The facts Kasten are fairly straightforward. Kasten claims that he orally complained that Saint-Gobain located its timeclocks such that workers were not receiving credit for the time they spent putting on and taking off their work clothes – contrary to the FLSA’s requirements. Kasten says that Saint-Gobain discharged him because he orally complained to Saint-Gobain officials about the timeclocks.

What does “filed any complaint” mean?

The FLSA contains an antiretaliation provision that forbids employers

to discharge or in any other manner discriminate against any employee because such employee has filed any complaint or instituted or caused to be instituted any proceeding under or related to [the Act], or has testified or is about to testify in such proceeding, or has served or is about to serve on an industry committee.

The sole issue for the Court was whether “filed any complaint” includes oral as well as written complaints. Turning first to the dictionary definition of “filed,” the Court determined that “filed” has many different meanings in many different contexts. Sometimes filings are oral. Sometimes filings are written. Given the potentially broad interpretation of the word, the Court could not reach a conclusive answer to its interpretive question.

So, what did Congress intend for “filed any complaint” to mean?

Better question. Easier answer, according to the majority.

The Court began its analysis of legislative intent by noting that “an interpretation that limited the provision’s coverage to written complaints would undermine the Act’s basic objectives.” Indeed, the Court reasoned that the FLSA was designed to empower the powerless:

Why would Congress want to limit the enforcement scheme’s effectiveness by inhibiting use of the Act’s com­ plaint procedure by those who would find it difficult to reduce their complaints to writing, particularly illiterate, less educated, or overworked workers?

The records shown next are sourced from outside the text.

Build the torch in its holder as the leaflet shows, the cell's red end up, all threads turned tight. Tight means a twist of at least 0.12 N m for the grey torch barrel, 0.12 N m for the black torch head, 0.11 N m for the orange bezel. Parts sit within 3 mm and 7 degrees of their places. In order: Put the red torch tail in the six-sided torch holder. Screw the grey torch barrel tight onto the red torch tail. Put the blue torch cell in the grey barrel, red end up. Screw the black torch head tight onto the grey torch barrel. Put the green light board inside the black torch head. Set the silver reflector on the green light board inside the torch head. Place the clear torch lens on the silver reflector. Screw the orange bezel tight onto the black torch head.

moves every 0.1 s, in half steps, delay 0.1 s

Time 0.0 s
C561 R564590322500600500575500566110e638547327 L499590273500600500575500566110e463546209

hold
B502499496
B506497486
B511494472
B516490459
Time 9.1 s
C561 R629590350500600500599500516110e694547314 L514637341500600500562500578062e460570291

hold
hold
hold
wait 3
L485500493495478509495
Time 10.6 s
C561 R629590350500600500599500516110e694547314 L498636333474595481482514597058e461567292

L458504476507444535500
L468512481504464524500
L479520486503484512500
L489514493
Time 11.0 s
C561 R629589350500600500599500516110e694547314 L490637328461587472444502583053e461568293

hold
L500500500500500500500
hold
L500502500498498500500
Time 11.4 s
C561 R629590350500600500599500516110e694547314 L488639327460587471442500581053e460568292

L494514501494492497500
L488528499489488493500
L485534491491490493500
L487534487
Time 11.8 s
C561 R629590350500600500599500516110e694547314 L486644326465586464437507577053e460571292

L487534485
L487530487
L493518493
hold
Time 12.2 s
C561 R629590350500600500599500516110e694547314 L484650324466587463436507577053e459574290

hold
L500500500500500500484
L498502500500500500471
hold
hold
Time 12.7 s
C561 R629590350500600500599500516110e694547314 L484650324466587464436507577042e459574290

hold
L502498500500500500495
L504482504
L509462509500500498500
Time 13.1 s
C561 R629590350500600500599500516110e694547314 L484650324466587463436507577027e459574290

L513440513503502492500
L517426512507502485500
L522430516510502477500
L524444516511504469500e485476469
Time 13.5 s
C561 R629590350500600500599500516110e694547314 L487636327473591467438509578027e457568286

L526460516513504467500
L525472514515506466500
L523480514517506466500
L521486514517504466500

To limit the scope of the antiretaliation provision to the filing of written complaints would also take needed flexi­bility from those charged with the Act’s enforcement. It could prevent Government agencies from using hotlines, interviews, and other oral methods of receiving com­plaints. And insofar as the antiretaliation provision cov­ers complaints made to employers…, it would discourage the use of desirable informal workplace grievance procedures to secure compliance with the Act.

Ultimately, the Court opined that a complaint is filed when a reasonable, objective person would have understood the employee to have put the employer on notice that the employee is asserting statutory rights under the FLSA.

What is the impact of Kasten on employers?

Not as great as one might think. 

Why? Because although the Court held that Kasten’s oral FLSA complaint to his employer, Saint-Gobain, triggered the statute’s anti-retaliation provisions, the Court declined to decide whether a private employer, generally, can retaliate against an employee who orally complains to that private employer about a purported FLSA violation. Saint-Gobain did not advance this argument before the Supreme Court. 

In his dissenting opinion, Justice Scalia opined that the FLSA retaliation provision only contemplates “an official grievance filed with a court or an agency, not oral complaints — or even formal, written complaints — from an employee to an employer.” Therefore, the issue of whether the FLSA anti-retaliation provision covers employee oral complaints to employers generally will be left for the lower courts to decide.

Until then tread very carefully. And document, document, document. Make a practice of having employees document their complaints. Document employee complaints when employees don’t commit complaints to writing themselves and have employees sign off on each complaint. And make sure your supervisors know how to address employee complaints.

And don’t fire an employee because he complains about FLSA violations.